Das vorliegende Zwangsvollstreckungsverfahren erfüllt nach dem Gesagten nicht die Voraussetzungen einer geschmacksmusterrechtlichen Streitigkeit. Der Antragsgegnerin ist auferlegt worden, die Namen, Anschriften von Herstellern, Vorbesitzern, Lieferanten, Abnehmern und Verkaufsstellen sowie die Mengen der umgesetzten Veneers anzugeben. Wie den Akten zu entnehmen ist, ist sie dieser Verpflichtung, wenn auch sukzessive, durch die Mitteilung ihres Lieferanten und ihrer Abnehmerin sowie durch die Vorlage ihrer Preisliste und die Angabe der Summe der verkauften Veneers nachgekommen. Zwischen den Parteien gab es nicht etwa einen Streit darüber, ob die betreffenden Produkte Gegenstand der Unterlassungsverfügung waren oder nicht. Somit bedurfte es auf der Gegenseite ersichtlich nicht der Unterstützung durch einen Patentanwalt.
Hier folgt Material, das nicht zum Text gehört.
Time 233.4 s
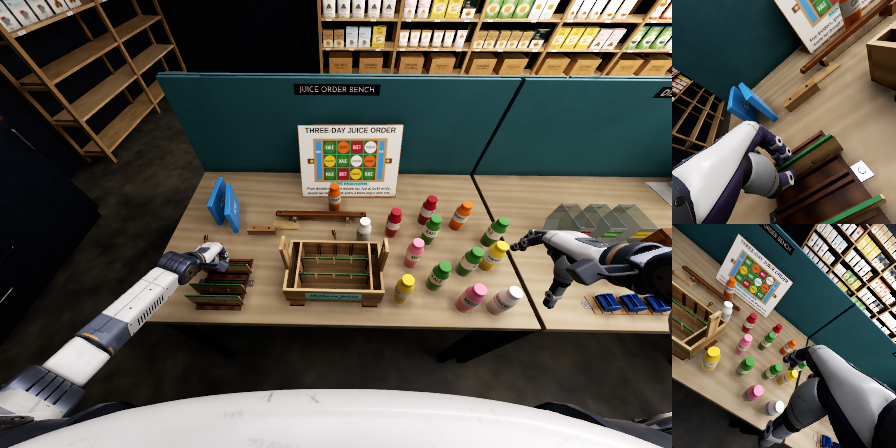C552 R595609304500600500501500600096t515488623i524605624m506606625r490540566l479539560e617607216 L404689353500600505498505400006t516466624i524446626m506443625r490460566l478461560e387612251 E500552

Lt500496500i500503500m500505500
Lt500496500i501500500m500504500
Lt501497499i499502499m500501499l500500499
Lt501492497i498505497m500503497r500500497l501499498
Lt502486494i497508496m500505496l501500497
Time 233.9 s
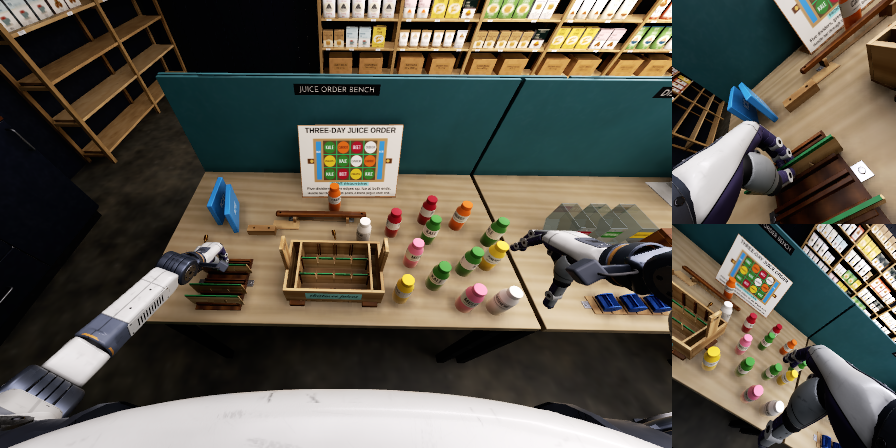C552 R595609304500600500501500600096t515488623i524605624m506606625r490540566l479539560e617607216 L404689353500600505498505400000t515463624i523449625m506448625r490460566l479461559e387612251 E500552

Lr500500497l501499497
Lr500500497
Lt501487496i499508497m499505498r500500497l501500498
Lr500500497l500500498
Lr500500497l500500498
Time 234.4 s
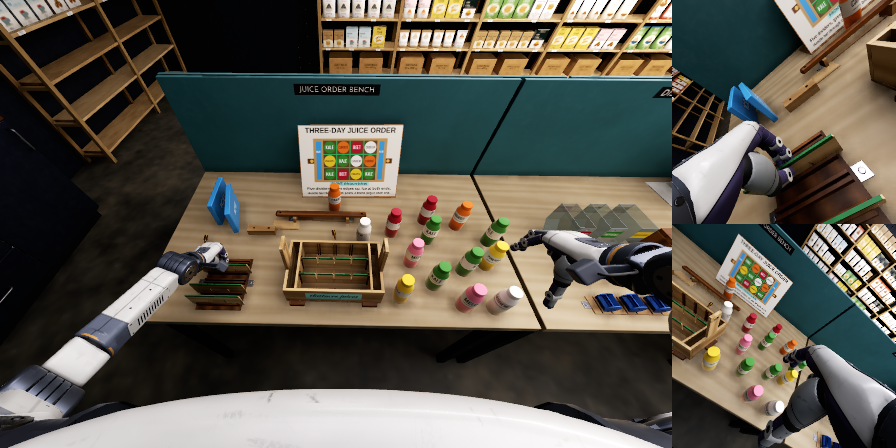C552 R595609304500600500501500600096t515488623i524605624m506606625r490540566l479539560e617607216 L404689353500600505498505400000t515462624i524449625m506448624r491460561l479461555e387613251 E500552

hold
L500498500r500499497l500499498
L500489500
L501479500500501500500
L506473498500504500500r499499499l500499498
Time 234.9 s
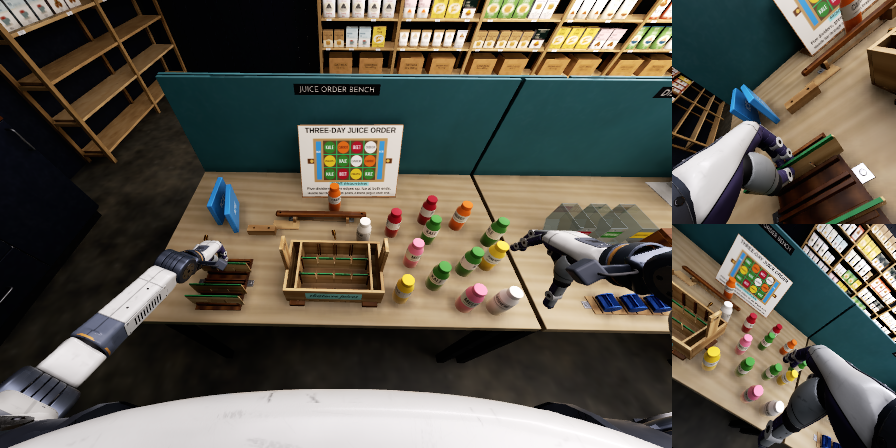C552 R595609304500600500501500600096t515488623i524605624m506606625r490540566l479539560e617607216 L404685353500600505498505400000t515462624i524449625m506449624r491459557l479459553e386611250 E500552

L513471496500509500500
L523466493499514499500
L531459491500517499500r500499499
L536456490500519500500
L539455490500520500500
Das Verfahren hätte vielmehr auch allein von den – zumal in wettbewerblichen Streitigkeiten offensichtlich erfahrenen – anwaltlichen Bevollmächtigten der Antragstellerin betrieben werden können.
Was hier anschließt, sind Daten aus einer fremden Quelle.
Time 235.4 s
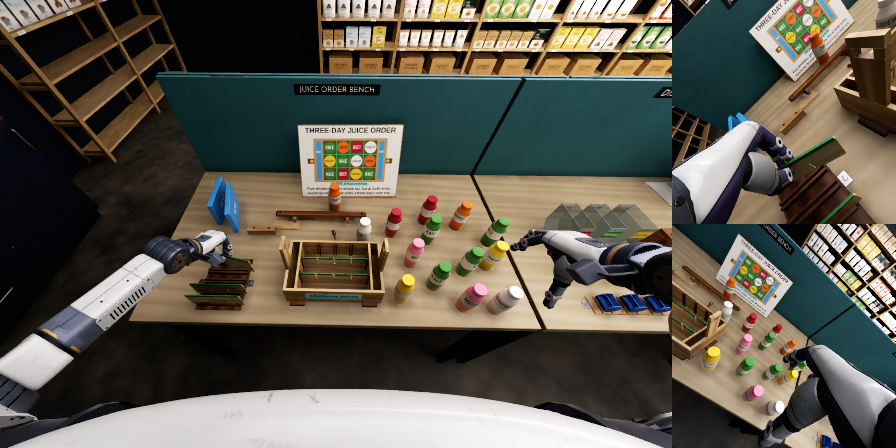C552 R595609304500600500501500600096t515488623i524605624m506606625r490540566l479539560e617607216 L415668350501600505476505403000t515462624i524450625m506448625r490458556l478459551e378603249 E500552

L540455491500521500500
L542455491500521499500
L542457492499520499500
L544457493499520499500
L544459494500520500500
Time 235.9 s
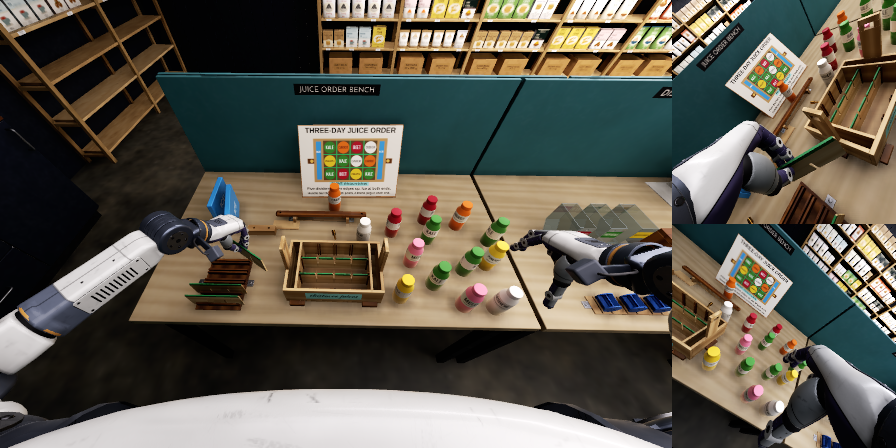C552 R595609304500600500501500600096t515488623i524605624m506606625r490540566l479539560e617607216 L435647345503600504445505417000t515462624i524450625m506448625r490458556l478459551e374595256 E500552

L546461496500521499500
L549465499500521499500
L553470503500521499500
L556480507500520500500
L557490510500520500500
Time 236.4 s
Der Senat verkennt nicht, dass das OLG Stuttgart eine Erstattungsfähigkeit der Kosten des Patentanwaltes nach § 52 Abs. 4 GeschmMG auch im Falle einer Zwangsvollstreckung zur Erzwingung einer Auskunft angenommen hat (Beschl. v. 21.3.2005 – 8 W 106/05). Das Gericht hat es dabei für die Annahme einer geschmacksmusterrechtlichen Streitsache genügen lassen, dass eine Meinungsverschiedenheit darüber, welche Gegenstände noch in den Auskunftsanspruch fallen und welche nicht, nicht habe ausgeschlossen werden können. Dieser, auf eine rein abstrakte Gefahrenlage abstellenden Betrachtungsweise folgt der Senat nicht. Vielmehr ist in jedem Einzelfall zu prüfen, ob konkrete Anhaltpunkte für eine solche Auseinandersetzung vorliegen.
2. Greift eine Kostenerstattungspflicht der Antragsgegnerin nicht schon auf der Grundlage von § 52 Abs. 4 GeschmMG, so hat die Antragstellerin auch nicht dargelegt, dass die Mitwirkung ihrer Patentanwälte aus sonstigen Gründen erforderlich war. Dafür ist nichts ersichtlich. Es kann auf das oben Gesagte verwiesen werden.